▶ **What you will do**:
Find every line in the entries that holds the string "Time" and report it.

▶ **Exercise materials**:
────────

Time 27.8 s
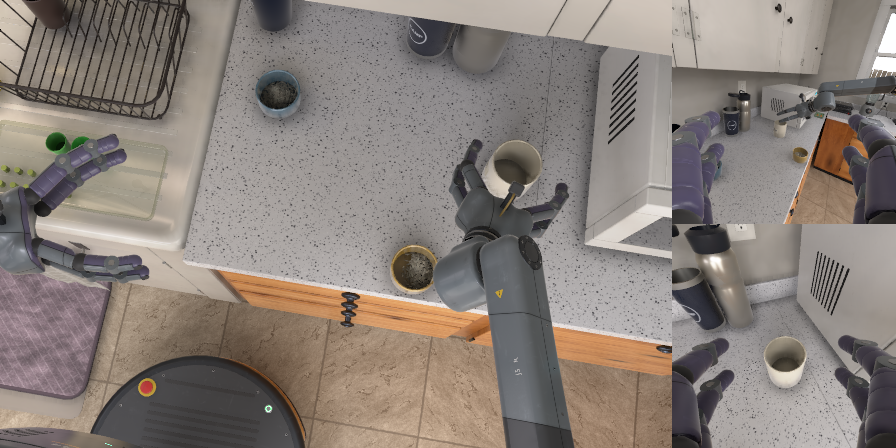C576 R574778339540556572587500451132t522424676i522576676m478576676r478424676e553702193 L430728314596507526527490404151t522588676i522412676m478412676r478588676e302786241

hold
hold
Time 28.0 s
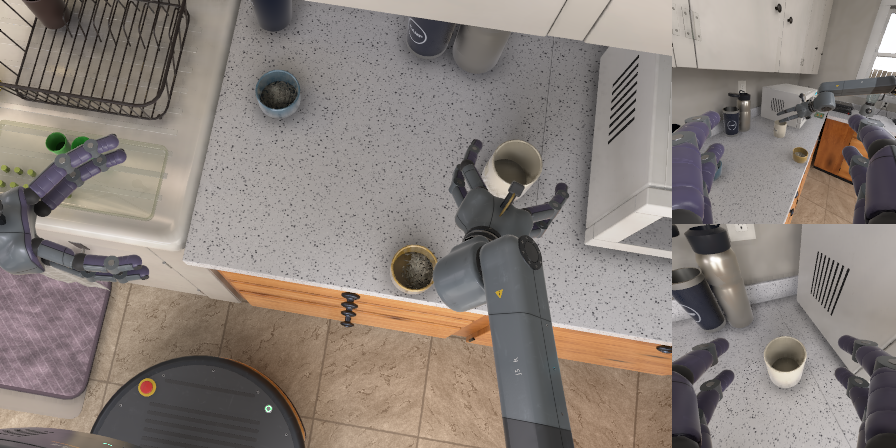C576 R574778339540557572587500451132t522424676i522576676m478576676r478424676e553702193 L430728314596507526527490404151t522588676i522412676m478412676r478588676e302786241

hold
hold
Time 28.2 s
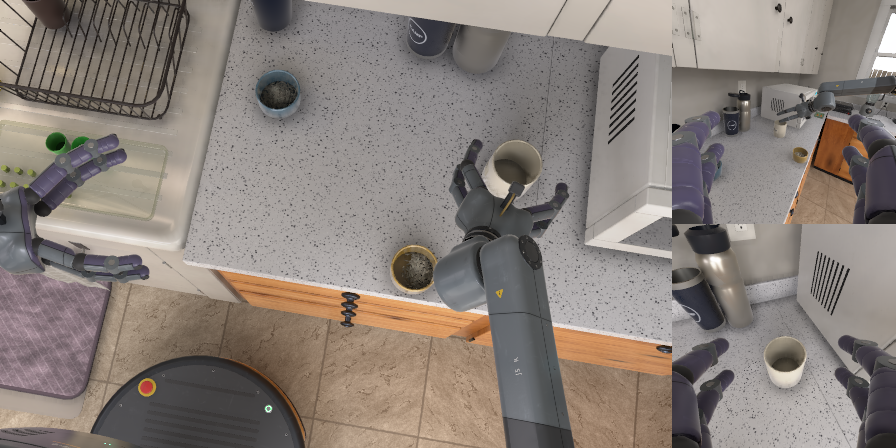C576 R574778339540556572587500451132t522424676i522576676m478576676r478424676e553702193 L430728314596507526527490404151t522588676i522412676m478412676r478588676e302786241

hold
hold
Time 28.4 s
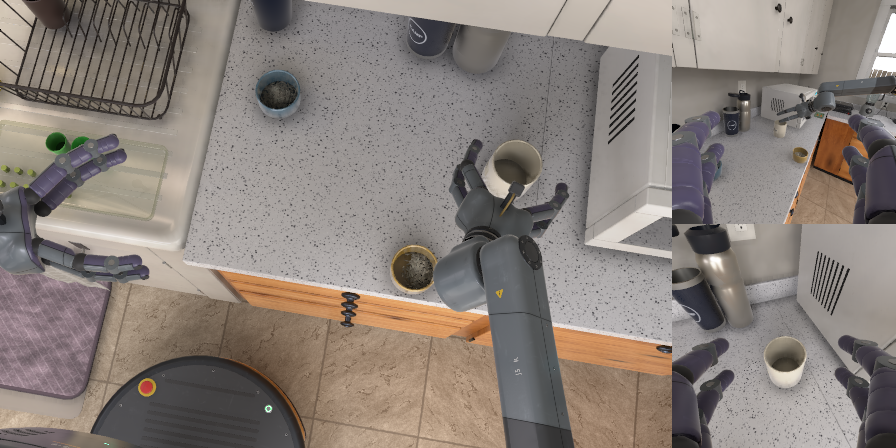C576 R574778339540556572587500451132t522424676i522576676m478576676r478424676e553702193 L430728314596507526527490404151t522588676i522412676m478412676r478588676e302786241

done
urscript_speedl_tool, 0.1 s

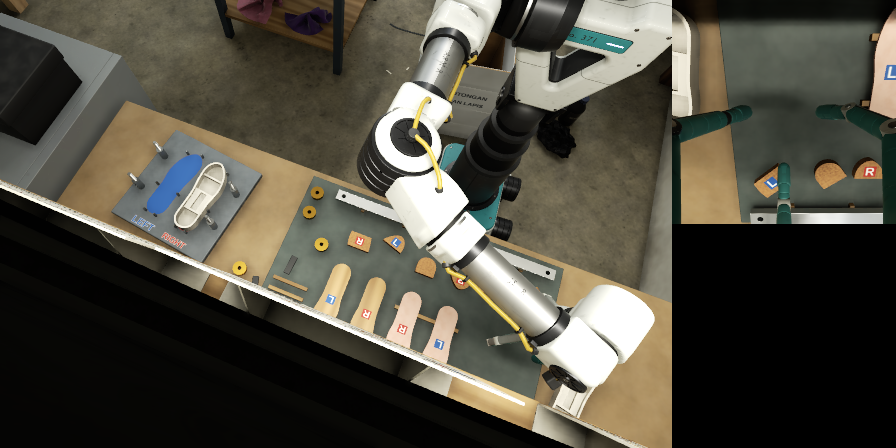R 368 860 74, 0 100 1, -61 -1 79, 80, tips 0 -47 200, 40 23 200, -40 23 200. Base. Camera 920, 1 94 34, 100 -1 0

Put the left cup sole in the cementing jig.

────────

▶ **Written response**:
Time 27.8 s
Time 28.0 s
Time 28.2 s
Time 28.4 s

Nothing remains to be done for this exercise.